Son flegme et ses influences pourraient en tout point faire penser que Drew Lustman, plus connu sous le sobriquet FaltyDL, est originaire de Londres. Il n’en est rien : le new yorkais d’adoption, connecticutais de souche, brouille les pistes avec des choix artistiques dignes de la Londres sauvage. Fin 2012, Ninja Tune délivrait 2 EPs du producteur, « Hardcourage » et « Straight & Arrow », annonçant un album parmi les plus attendus de 2013. Il est dans les bacs depuis le 21 janvier.

À ma droite, Ninja Tune, label anglais fondé par le duo Coldcut, parmi les plus solvables de la musique électronique à qui l’on doit la découverte d’un nombre incalculable d’artistes (Scruff, Bonobo, Kid Koala) mais battant de l’aile depuis quelques temps. À ma gauche, FaltyDL, producteur influencé par Chicago, New York, Londres recruté pour redorer le blason de l’écurie des ninjas. : il allie la force de la house et l’obscurité de la dubstep à la rigueur de l’électronica pour créer un tout homogène et rigoureux.

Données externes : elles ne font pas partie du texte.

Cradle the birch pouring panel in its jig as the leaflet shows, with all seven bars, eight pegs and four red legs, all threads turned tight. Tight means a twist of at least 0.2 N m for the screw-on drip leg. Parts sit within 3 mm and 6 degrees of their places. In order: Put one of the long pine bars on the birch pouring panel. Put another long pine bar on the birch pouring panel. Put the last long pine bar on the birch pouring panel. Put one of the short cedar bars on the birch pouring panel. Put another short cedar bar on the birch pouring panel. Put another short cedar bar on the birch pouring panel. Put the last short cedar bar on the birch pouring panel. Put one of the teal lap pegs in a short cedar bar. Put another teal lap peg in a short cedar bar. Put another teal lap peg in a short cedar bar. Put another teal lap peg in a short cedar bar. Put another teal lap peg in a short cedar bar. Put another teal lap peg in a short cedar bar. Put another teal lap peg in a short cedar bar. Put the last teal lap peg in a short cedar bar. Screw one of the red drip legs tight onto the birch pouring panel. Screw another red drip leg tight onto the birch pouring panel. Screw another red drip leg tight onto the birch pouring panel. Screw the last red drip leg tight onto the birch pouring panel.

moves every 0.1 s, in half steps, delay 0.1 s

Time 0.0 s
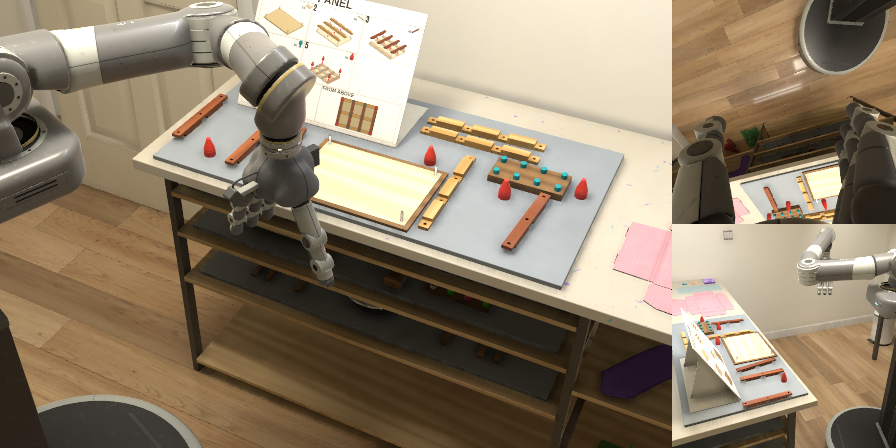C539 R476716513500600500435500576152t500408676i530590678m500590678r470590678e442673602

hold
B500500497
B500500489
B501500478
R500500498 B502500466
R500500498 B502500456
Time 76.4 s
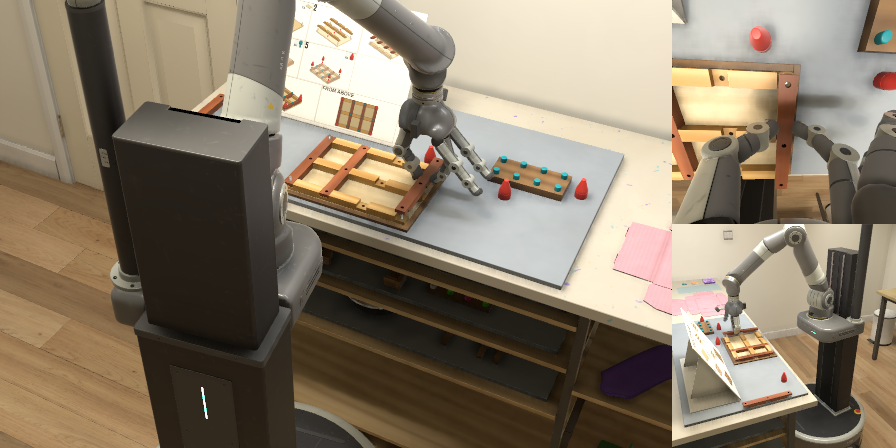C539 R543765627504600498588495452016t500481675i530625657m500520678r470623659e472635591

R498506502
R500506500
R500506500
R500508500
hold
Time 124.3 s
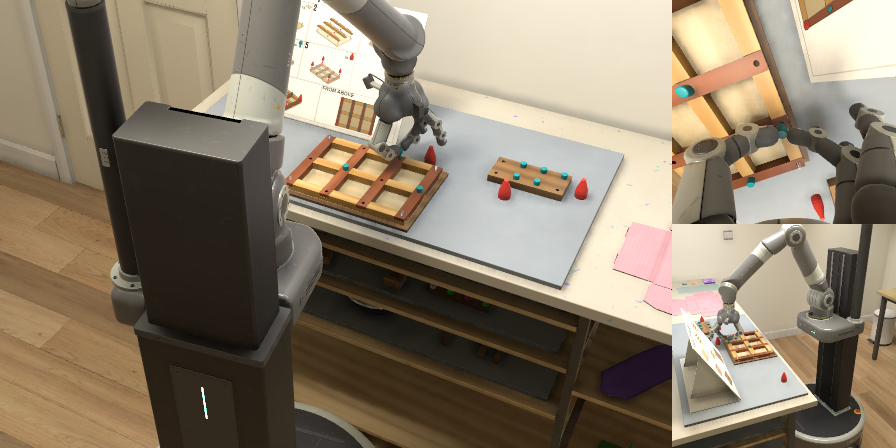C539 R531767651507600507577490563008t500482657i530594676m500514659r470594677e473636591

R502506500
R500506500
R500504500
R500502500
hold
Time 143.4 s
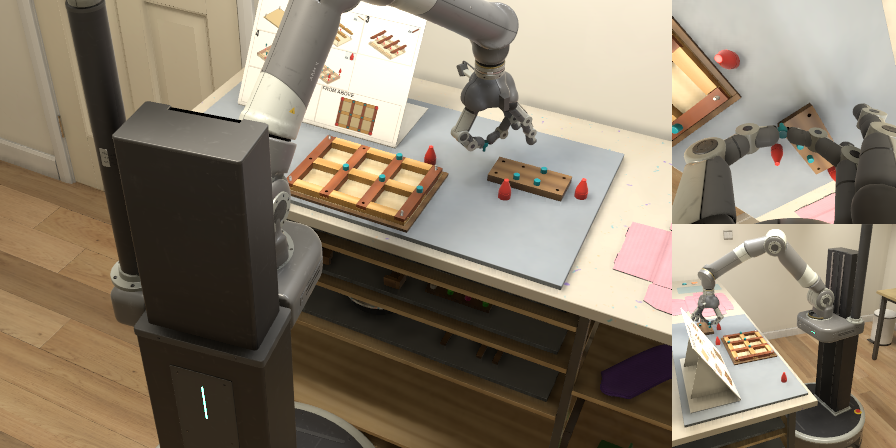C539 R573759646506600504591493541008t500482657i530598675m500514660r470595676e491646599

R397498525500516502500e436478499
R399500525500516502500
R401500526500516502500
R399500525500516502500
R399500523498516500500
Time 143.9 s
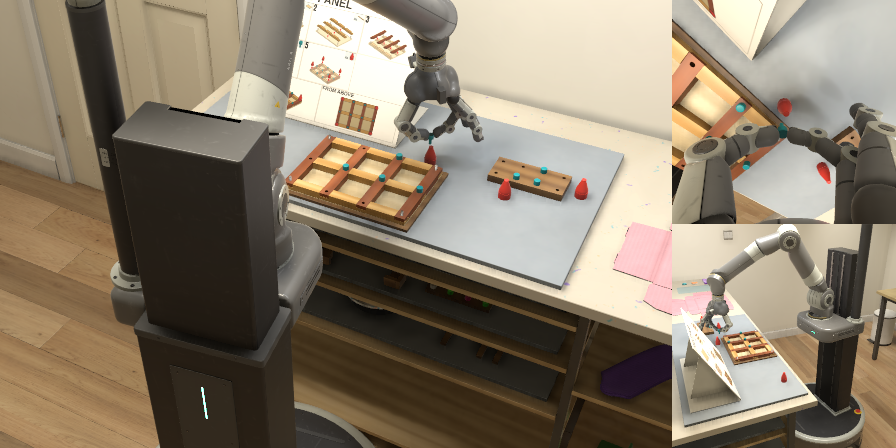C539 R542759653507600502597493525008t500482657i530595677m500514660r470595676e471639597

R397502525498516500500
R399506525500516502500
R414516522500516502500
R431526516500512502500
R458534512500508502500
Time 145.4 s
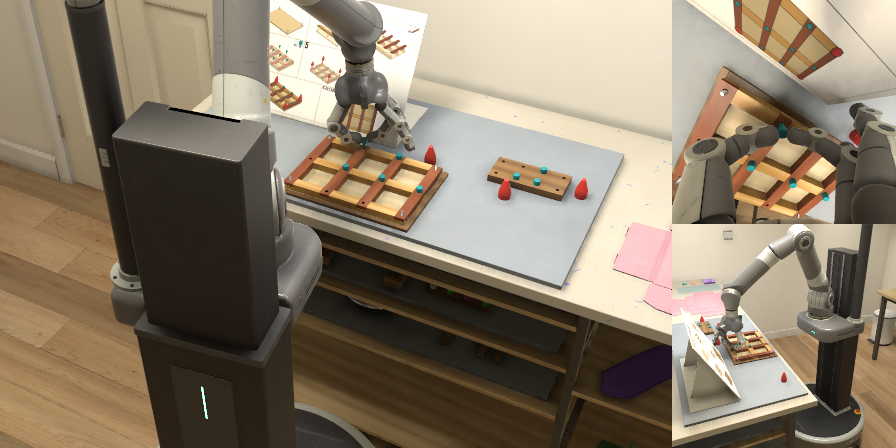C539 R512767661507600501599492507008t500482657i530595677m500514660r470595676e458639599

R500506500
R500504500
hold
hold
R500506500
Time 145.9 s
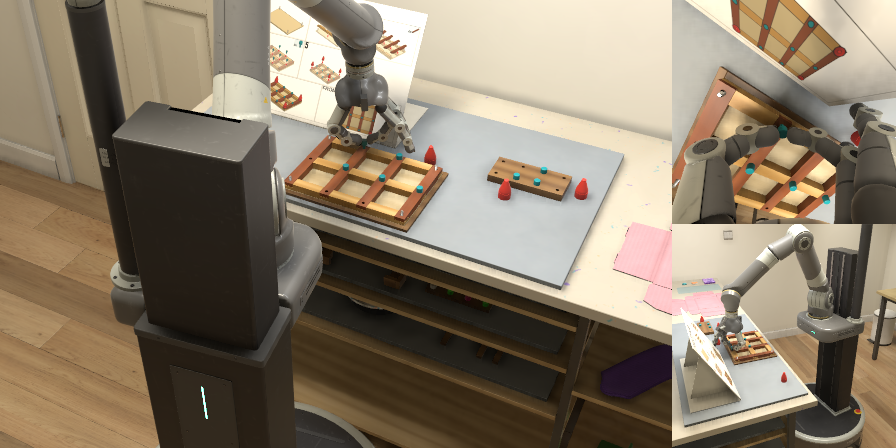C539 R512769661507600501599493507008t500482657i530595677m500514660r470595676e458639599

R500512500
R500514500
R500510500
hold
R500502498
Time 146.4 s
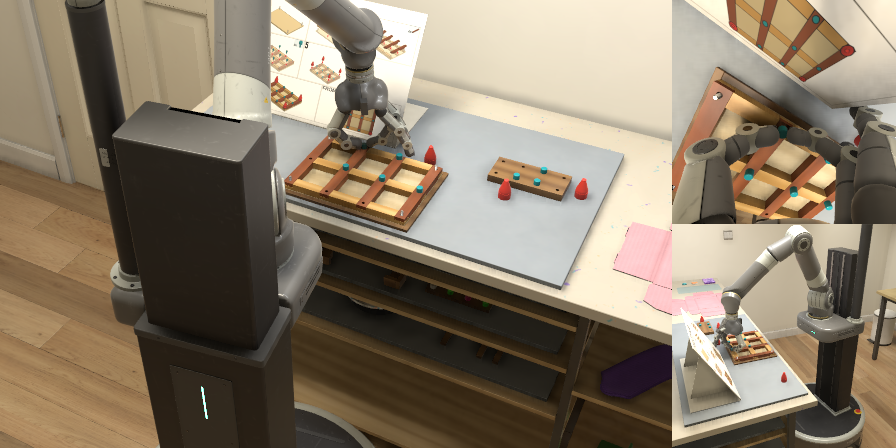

Drew Lustman a démarré sa carrière de façon cahotique. Après s’être enfilé toutes sortes de drogues dans le cornet, il finit en désintox à l’âge de 17 ans, pas même diplômé. C’est à 19 ans qu’il se ressaisit et devient FaltyDL après des apparitions dans différentes formations de rock et de jazz (notons qu’il voue un culte sans limites à Miles Davis). Mike Paradinas, du légendaire label Planet Mu, lui donne sa chance et produit ses premiers disques. Il est prêt à s’envoler. Les sorties s’enchaînent, sur Swamp81, Hemlock, Ramp et All City puis les prestigieux remixes de Jamie XX, Scuba, le fils de Fela Kuti et consorts le font connaître à plus grande échelle. Il commence alors à collaborer à distance avec MachineDrum.

Il fait partie de ces artistes complets qui à la fois produisent, mixent, remixent, et gèrent un label (Blueberry Records qui collabore avec Ninja Tune sur Hardcourage). FaltyDL est un homme pressé, occupé qui n’a pas le temps de niaiser. Et ça se sent dans son travail. Il est également capable de faire le grand écart entre toutes les ramifications du UK Garage et de la house classique pour le plaisir de toutes les oreilles, sa large palette musicale lui permettant de prendre le meilleur de chaque genre.

Pour ce 3ème album, la communication a été mûrement réfléchie et 2 EPs et 2 excellents clips ont teasé sa sortie. Parmi les remixers, on retrouvait Mike Q et Four Tet, pour une fois de plus attester de son ouverture. Stay I’m changed annonce la couleur : petite montée en puissance au début de l’album qui réveille en douceur. La pression redescend tranquillement avec She sleeps, ôde à la joie, faisant figurer le frontman de Friendly Fire. Puis Uncea remet un coup d’accélérateur avec son piano stressant et ses breaks douloureux. L’album continue ainsi, passant de morceaux lents à d’autres plus énervés. On ne sait pas vraiment comment chaque piste finit, c’est à chaque fois des surprises, agréables ou décevantes (Kenny rolls one). Certaines chansons, en dehors de ses singles, telles que Korbel Dallas ou Bells tirent l’album vers le haut et FaltyDL s’en sort finalement pas trop mal.

“Hardcourage” est globalement difficile d’accès et nécessite de répéter les écoutes pour se l’approprier. Malgré son ouverture d’esprit, FaltyDL peine à faire accrocher directement son audimat qui est plusieurs fois tenté d’appuyer sur le bouton « Suivant ». Il est toujours difficile de passer de l’EP à l’album, mais Drew ne nous a pas menti et conserve la même lignée, parfois poétique, parfois rétro. Contrairement à certains albums qui deviennent insupportables après 3 écoutes, celui-ci s’apprécie après un peu de persévérance, et c’est ce qui fait son charme.

D’après Pitchfork, « Hardcourage » est né d’une nouvelle relation amoureuse de son créateur, en témoigne la pochette montrant 2 visages qui s’entrelacent (le visuel est d’ailleurs excellent). On ne s’en étonne pas tant le disque est moins froid et orienté club que ses prédécesseurs mais définitivement plus tourné vers le rêve et, pourquoi pas, l’espoir.